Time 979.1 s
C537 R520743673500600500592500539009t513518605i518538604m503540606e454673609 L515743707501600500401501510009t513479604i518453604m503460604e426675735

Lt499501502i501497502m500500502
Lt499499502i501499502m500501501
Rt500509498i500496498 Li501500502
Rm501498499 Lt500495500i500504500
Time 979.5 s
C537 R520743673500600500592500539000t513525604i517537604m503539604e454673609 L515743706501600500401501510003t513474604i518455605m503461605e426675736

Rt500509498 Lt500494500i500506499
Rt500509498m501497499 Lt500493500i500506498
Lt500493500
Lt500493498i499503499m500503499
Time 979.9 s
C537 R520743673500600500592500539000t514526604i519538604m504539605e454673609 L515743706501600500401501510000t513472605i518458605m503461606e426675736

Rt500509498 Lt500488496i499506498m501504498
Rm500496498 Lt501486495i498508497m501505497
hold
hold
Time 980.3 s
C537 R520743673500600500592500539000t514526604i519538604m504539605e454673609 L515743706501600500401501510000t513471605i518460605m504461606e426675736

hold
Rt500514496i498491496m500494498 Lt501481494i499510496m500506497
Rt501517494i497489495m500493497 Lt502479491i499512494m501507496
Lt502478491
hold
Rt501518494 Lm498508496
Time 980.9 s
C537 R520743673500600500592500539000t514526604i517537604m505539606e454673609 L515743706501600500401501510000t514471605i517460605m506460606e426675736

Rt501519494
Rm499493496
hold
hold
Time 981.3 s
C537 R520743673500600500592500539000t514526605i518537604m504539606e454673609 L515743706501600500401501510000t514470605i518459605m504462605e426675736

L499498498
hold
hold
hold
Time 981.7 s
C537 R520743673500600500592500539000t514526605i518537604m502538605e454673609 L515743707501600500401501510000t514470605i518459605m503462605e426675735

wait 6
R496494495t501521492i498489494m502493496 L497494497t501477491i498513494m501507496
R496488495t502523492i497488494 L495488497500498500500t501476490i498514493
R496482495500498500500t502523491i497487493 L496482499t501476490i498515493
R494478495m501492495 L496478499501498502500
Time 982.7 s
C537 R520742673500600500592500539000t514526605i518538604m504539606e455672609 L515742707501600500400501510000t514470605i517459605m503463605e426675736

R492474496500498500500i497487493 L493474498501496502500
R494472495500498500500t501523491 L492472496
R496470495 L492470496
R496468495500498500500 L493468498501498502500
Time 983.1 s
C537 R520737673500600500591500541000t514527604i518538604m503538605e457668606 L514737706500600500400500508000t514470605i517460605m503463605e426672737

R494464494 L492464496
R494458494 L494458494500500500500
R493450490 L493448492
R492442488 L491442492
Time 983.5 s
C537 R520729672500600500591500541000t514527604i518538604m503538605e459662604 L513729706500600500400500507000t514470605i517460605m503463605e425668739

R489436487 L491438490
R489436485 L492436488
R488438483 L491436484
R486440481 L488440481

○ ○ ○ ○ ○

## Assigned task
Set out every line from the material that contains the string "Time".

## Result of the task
Time 979.1 s
Time 979.5 s
Time 979.9 s
Time 980.3 s
Time 980.9 s
Time 981.3 s
Time 981.7 s
Time 982.7 s
Time 983.1 s
Time 983.5 s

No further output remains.